O espírito da cidade


*Artigo publicado originalmente no jornal O Globo de 14/09/2013
Sérgio Magalhães

“Que será Buenos Aires?”, pergunta em famoso poema o escritor argentino Jorge Luís Borges. Primeiro, descreve o que lhe é próximo: Buenos Aires “é o último espelho que reproduziu o rosto de meu pai”, “é a mão de Norah”, “é aquele arco da rua Bolívar”. Mas, a seguir, o poeta amplia o entendimento: “Buenos Aires é a outra rua, a que nunca pisei, o miolo secreto dos quarteirões, os últimos pátios, é o meu inimigo, se eu o tenho, (...) é o estranho, o bairro que não é teu nem meu, aquilo que ignoramos e aquilo que queremos.”
A cidade é minha íntima e é minha desconhecida, íntima de meu desconhecido e desconhecida dele, íntima talvez de meu inimigo, se eu o tiver.
Essa condição nos faz, a cada um, protagonista da vida urbana e fundamenta o direito à cidade – que, na democracia, é indissociável da cidadania.
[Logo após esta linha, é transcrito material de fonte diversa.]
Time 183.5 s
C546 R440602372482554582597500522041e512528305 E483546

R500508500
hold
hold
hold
Ele engloba o viver em segurança e liberdade (sabemos o quanto custa a violência!); inclui a disponibilidade das infraestruturas essenciais à vida civilizada e deve assegurar condições satisfatórias de habitação e mobilidade.
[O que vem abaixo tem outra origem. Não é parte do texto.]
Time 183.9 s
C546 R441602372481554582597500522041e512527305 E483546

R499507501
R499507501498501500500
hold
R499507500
Mas, se esses valores têm se afirmado na consciência coletiva, ainda são escassos. Há clara evidência da insuficiência dos governos em suprir a cidade desses deveres de Estado.
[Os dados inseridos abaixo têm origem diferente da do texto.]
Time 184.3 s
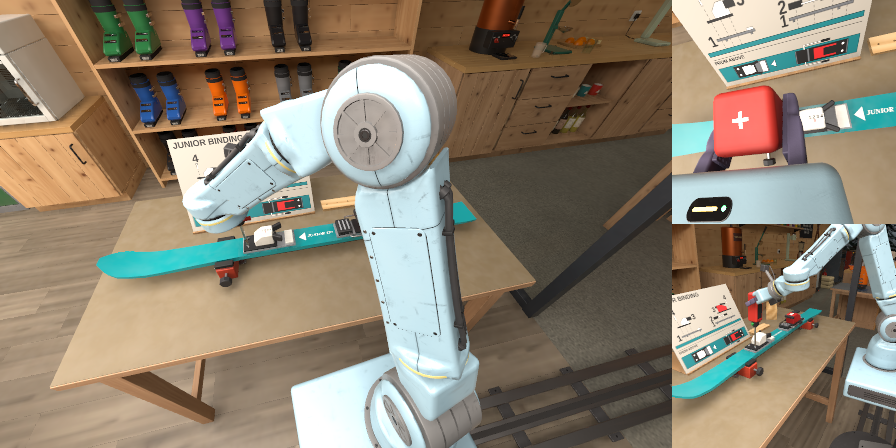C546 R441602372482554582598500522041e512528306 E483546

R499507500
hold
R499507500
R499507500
Em recente estudo, o Observatório das Metrópoles faz uma avaliação sobre as condições de “bem estar urbano” relativas às quinze maiores cidades metropolitanas brasileiras. Os pesquisadores Raquel Oliveira e João Nery informam que, dos 338 bairros que compõem a cidade metropolitana do Rio de Janeiro, 134 (40%) apresentam condição ruim ou muito ruim segundo os indicadores considerados. Na mobilidade, 240 bairros (71%) apresentam condição ruim ou muito ruim. Segundo dados da ANTT, entre as metrópoles, o Rio tem o mais alto percentual de moradores que gastam mais de duas horas nos trajetos casa-trabalho.
Se a cidade é “o último espelho que reproduziu o rosto de meu pai” e simultaneamente a “rua que nunca pisei”, como diz Borges, esses números não podem ser apenas estatísticas, renovados a cada pesquisa. Somos nós. Haver um bairro dominado por bandidos armados não é inevitável – sobretudo depois da experiência das UPPs. Milhões de cidadãos, todos os dias, perdendo três ou quatro horas no trânsito, ou morando sem infraestrutura adequada, não é um problema só deles – é de toda a sociedade.
Não se trata de reinventar a cidade, como pensavam os modernos ante o avanço demográfico. Mas é um impositivo democrático reorganizar as relações de decisão e poder na metrópole.
Nossas cidades precisam ser pensadas e planejadas para além dos governos e das idiossincrasias dos mandatários eventuais; em respeito à diversidade social, cultural e de interesses, tampouco podem ficar reféns de pressões hegemônicas, hoje ditadas pelos desejos imobiliários e rodoviaristas.
As cidades mudam sempre, ainda que estáveis [e feitas de concreto]. Paradoxalmente, está em seu espírito, composto pelos sonhos de todos e pela vivência de seus espaços, a continuidade de nossos vínculos essenciais. O “último espelho” e o futuro comum.